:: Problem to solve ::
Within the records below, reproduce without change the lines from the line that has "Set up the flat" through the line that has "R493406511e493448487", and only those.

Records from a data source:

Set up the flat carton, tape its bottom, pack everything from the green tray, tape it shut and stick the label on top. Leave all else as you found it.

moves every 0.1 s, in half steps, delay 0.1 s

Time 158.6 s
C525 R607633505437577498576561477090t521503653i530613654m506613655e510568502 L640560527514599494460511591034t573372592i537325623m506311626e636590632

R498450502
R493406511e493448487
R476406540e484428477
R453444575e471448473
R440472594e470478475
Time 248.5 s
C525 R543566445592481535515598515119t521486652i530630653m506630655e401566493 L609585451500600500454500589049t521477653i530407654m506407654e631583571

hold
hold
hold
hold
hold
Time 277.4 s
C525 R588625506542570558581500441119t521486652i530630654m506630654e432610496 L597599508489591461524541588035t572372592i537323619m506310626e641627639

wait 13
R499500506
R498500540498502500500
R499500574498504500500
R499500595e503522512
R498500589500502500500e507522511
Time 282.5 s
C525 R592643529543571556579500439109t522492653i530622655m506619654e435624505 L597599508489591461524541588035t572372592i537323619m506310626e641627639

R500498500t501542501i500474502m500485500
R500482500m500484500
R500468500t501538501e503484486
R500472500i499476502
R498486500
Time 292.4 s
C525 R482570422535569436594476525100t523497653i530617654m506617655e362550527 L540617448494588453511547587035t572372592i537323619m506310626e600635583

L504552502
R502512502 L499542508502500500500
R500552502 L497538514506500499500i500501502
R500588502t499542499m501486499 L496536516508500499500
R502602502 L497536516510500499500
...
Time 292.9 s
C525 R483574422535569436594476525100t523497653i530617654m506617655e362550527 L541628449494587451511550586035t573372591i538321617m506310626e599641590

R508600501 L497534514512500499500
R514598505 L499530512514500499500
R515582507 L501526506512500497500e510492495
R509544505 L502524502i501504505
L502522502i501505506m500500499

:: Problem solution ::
Set up the flat carton, tape its bottom, pack everything from the green tray, tape it shut and stick the label on top. Leave all else as you found it.

moves every 0.1 s, in half steps, delay 0.1 s

Time 158.6 s
C525 R607633505437577498576561477090t521503653i530613654m506613655e510568502 L640560527514599494460511591034t573372592i537325623m506311626e636590632

R498450502
R493406511e493448487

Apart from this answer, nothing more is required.